Portland and Multnomah County
Portland, Oregon and Multnomah County require every individual, partnership, or corporation to file a business income tax return if they are doing business within Portland or Multnomah County. Unlike many other local taxes, the Portland/Multnomah County tax is based on net business income, which may be apportioned if the income is earned both within and outside the localities. The Portland tax rate is 2.6% of the net business income, while the Multnomah County rate is 1.45% of the net business income. For the 2022 tax year, apportionment of services moved from cost-of-performance sourcing to market-based sourcing to bring the tax in line with Oregon state's sourcing regime. Both taxes are due three-and-a-half months after the end of the year, with a six-month extension available.
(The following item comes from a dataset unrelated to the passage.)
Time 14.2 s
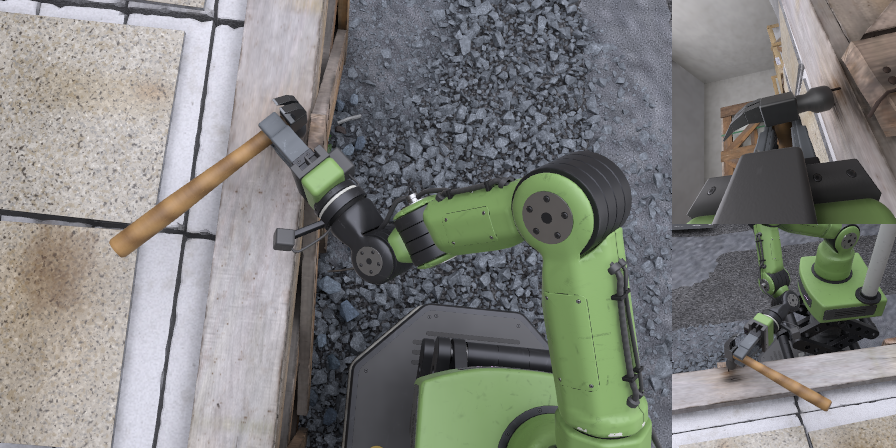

Portland also imposes the Pay Ratio Surtax (PRS) on publicly traded companies if the CEO-to-median worker compensation ratio is equal to or above 100:1. If the ratio is equal to or above 100:1 but less than 250:1, the surtax is 10%. If the ratio is equal to or above 250:1, the surtax is 25%.
The Takeaway
Businesses, including self-employed individuals, may be subject to these local taxes if they have activity in any of these localities. It is important to understand how each of the taxes apply, from differences in rates based on the type of business to the apportionment methodologies available. Andersen's SALT team can assist in helping businesses to avoid local taxes, mitigate their impact, calculate amounts owed, and comply with filing requirements.